生命は偉大で複雑です。その理解や応用に近道はありません。地道な研究の積み重ねの先にしか、例えば対症療法ではない根本的な病の治療法は見いだせないのです。私は科学は、バルセロナにあるサグラダファミリアのようなものだと思います。大きく美しい教会ですが、100年以上かかって多くの人の手で少しずつ作られており、まだ完成していません。科学も、人類が何千年にも亘って営々と少しずつ煉瓦を積んで作ってきた目には見えない大伽藍です。

皆さん、是非生命機能研究科に入学し、生命の謎に挑む研究を行い煉瓦の一つを積み上げて下さい。ひとつひとつの煉瓦は小さくとも、それによって作られる科学の大系は壮大で美しい。そしてそこから人類を守り幸福にするテクノロジーが生まれます。サグラダファミリアが宗教的に人々を幸せにするように。
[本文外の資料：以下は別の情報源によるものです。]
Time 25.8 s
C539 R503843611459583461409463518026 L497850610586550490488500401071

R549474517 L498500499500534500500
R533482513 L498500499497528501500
生命機能研究科にはもうひとつ大事な使命があります。それは入学した人達に、科学的精神と科学的思考を身につけて貰うことです。科学的思考とは、論理的で合理的な思考方法のことであり、科学研究を行う上で必須の要素です。長い科学の歴史の中で、試行錯誤により磨かれ洗練されてきました。この科学的思考は、研究以外の日常生活でもとても役立ちます。将来研究者にならずとも、社会に出て様々な職業に就いたときに生命機能研究科で身につけた思考方法があなたを助けてくれるでしょう。
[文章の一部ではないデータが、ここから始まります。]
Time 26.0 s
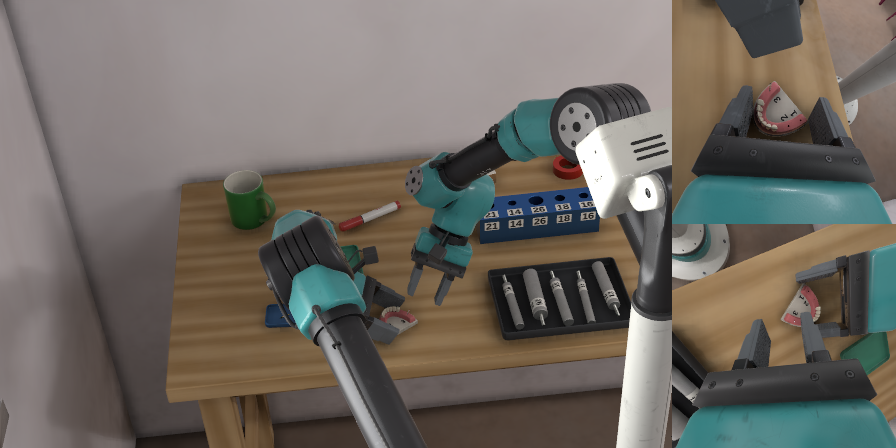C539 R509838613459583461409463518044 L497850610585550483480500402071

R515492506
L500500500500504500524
そして私は、今の時代には、この科学的思考はあらゆる人に必要だと感じています。目下の新型コロナウイルス感染症のパンデミックでは、ネットやメディアに膨大な情報が溢れています。ですが錯綜する情報の取捨選択と最終的な判断は結局個人に委ねられており、そのためには冷静かつロジカルで自律的な思考が要求されます。
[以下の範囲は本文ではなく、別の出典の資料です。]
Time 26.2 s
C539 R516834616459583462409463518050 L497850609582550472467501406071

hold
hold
また科学技術は以前より格段に進歩のスピードを増しており、私たちの社会に素早く広範に滲透します。例えばゲノム編集技術はヒト遺伝子への介入などを容易にし文明に対し大きなインパクトを与えるでしょう。つまり一般の市民が、新しい科学技術に直接的に影響を受けるのです。そういった状況では、ひとりひとりが自分で考えなければいけません。限られたことしか判らない専門家任せにしていてはいけないのです。

私たちの社会が大きな技術的革新や感染症や自然災害などの脅威に直面するときに、ひとりひとりが理性的に科学的に考えることができれば、恐怖と不安を取り除き、差別や憎しみ、偏見、パニック、を排除し戦争を回避できるのです。皆さんにはこの科学的思考の伝道師になって頂きたい。研究科で科学的思考を身につけ、なるべく多くの人に伝え、その重要性を理解して貰って欲しいのです。今回のパンデミックの渦中にあって、私はそのことの大事さを痛感しました。

本研究科で私たちと一緒にわくわくするような発見を目指しましょう。おもろい研究があなたを待っています。

以上です。

最後に。手洗いをしっかりしてください。お願いします。